Dealing with a lack of support in fixed effect-dummy variable combinations

2017/02/03

Update (May 2018): I think this is mostly dumb and produced by my own confusion. Disregard.

Suppose we want to estimate the effect of, say, binned temperature \( T_1, T_2, T_3 \) on an outcome \( y \), but we suspect that there are different effects in different regions \( R_a, R_b \). Because we want to test if the effects are statistically different by region, we’d prefer to do this in the same regression. Here’s the regression model we would run:

$$ y_i = \alpha + \beta1 R{bi} + \beta2 T{1i} + \beta3 T{3i} + \beta_4 [R_b \times T_1]_i + \beta_5 [R_b \times T_3]_i + \varepsilon_i $$

Note that \( T_2 \) and \( R_a \) are the omitted categories. If we have observations for every combination of region and temperature, here’s how we would interpret our results:

Interpretations: - \( R_a \times T_1 \): \( \alpha + \beta_2 \) - \( R_a \times T_2 \): \( \alpha \) - \( R_a \times T_3 \): \( \alpha + \beta_3 \) - \( R_b \times T_1 \): \( \alpha + \beta_1 + \beta_2 + \beta_4 \) - \( R_b \times T_2 \): \( \alpha + \beta_1 \) - \( R_b \times T_3 \): \( \alpha + \beta_1 + \beta_3 + \beta_5 \)

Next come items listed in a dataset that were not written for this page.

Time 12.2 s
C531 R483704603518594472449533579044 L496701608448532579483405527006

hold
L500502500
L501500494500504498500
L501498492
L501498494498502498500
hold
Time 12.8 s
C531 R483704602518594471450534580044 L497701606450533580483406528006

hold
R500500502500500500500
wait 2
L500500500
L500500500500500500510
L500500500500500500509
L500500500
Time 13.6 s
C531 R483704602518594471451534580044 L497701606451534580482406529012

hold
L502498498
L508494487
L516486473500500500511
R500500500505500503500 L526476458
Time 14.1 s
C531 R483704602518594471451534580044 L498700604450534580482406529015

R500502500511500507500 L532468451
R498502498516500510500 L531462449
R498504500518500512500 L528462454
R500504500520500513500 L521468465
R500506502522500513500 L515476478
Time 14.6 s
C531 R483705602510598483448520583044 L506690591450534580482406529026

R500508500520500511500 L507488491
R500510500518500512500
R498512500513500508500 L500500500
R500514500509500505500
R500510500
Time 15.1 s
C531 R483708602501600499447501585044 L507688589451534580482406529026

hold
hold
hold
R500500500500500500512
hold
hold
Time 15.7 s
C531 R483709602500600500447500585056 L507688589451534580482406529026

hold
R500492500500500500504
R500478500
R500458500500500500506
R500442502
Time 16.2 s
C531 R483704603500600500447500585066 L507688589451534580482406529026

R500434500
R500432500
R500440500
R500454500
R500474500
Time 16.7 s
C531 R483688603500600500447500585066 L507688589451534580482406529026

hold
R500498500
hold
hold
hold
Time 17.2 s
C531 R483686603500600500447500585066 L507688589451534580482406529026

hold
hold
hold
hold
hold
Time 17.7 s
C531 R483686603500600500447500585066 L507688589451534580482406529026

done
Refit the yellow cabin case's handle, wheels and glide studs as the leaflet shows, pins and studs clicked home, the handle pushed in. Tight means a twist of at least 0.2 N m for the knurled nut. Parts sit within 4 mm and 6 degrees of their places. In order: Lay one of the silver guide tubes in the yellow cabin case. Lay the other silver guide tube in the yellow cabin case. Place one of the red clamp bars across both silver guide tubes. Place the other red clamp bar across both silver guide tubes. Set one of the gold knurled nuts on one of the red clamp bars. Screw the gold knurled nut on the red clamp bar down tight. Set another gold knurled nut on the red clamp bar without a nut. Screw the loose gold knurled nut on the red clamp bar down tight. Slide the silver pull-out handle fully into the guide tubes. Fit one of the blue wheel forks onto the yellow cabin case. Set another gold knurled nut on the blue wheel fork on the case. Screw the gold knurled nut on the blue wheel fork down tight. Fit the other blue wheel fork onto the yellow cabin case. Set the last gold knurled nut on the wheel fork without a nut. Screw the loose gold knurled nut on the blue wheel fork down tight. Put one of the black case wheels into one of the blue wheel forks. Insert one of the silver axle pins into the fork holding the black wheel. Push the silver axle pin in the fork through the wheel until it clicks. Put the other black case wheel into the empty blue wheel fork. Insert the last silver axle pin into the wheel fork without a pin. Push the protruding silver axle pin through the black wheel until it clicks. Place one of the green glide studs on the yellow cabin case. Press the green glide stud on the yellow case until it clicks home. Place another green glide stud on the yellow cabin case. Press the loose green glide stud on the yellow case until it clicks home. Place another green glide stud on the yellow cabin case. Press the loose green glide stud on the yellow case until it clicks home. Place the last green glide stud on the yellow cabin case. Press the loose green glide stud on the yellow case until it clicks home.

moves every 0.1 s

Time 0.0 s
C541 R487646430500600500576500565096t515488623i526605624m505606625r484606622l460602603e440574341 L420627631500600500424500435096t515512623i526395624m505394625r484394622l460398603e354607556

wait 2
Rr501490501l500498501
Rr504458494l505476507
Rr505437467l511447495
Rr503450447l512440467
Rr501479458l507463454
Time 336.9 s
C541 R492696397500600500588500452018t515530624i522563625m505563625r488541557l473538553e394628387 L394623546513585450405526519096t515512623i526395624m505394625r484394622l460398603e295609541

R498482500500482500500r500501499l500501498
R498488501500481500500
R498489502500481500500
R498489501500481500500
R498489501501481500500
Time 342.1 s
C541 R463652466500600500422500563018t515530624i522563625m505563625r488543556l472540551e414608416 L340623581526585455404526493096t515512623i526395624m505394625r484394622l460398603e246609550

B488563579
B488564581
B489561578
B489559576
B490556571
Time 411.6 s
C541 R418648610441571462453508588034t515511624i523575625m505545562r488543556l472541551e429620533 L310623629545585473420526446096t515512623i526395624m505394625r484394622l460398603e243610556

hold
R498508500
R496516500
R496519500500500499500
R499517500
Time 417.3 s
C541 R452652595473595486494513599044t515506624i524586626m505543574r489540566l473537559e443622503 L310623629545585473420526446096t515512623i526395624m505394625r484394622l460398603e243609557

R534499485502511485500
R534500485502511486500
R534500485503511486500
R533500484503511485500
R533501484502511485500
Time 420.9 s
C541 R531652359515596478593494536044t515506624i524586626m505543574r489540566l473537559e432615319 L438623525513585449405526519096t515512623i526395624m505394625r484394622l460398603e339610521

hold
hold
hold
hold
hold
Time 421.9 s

But suppose the were no moderate temperature days (\( T_2 \)) in \( R_b \). Can we run this regression using a dataset that looks like this?

\( y \) \( \alpha \) \( R_b \) \( T_1 \) \( T_3 \) \( R_b \times T_1 \) \( R_b \times T_3 \)
1 1 0 1 0 0 0
8 1 0 0 0 0 0
1 1 0 0 1 0 0
9 1 1 1 0 1 0
-3 1 1 0 1 0 1

Well, yes, but we should be careful. This makes \( R_b \) colinear with the sum of \( R_b \times T_1 \) and \( R_b \times T_3 \), which means that R or Stata will drop one the three.

Suppose it drops \( R_b \):

Then we have the following regression model:

$$ y_i = \alpha + \beta2 T{1i} + \beta3 T{3i} + \beta_5 [R_b \times T_3]_i + \varepsilon_i $$

And the following interpretations have changed: - \( R_b \times T_1 \): \( \alpha + \beta_2 + \beta_4 \) - \( R_b \times T_2 \): NA - \( R_b \times T_3 \): \( \alpha + \beta_3 + \beta_5 \)

Different things happen if the other variables were dropped. Ultimately, the fix here is to just ignore coefficients which don’t appear in the final model when summing up. Actually less complicated than I thought. Still, another solution is to either limit bins so that they include all region-temperature combinations (unrealistic in my use case, since my “regions” are actually seasons) or to implement a splined model or something similar.


Another puzzle I haven’t figured out. If I estimate a model with fixed effects that take out the level of, say, region, can I still plot compare response functions for different regions? I mean… all \( \beta_1 \) introduces is a mean shift.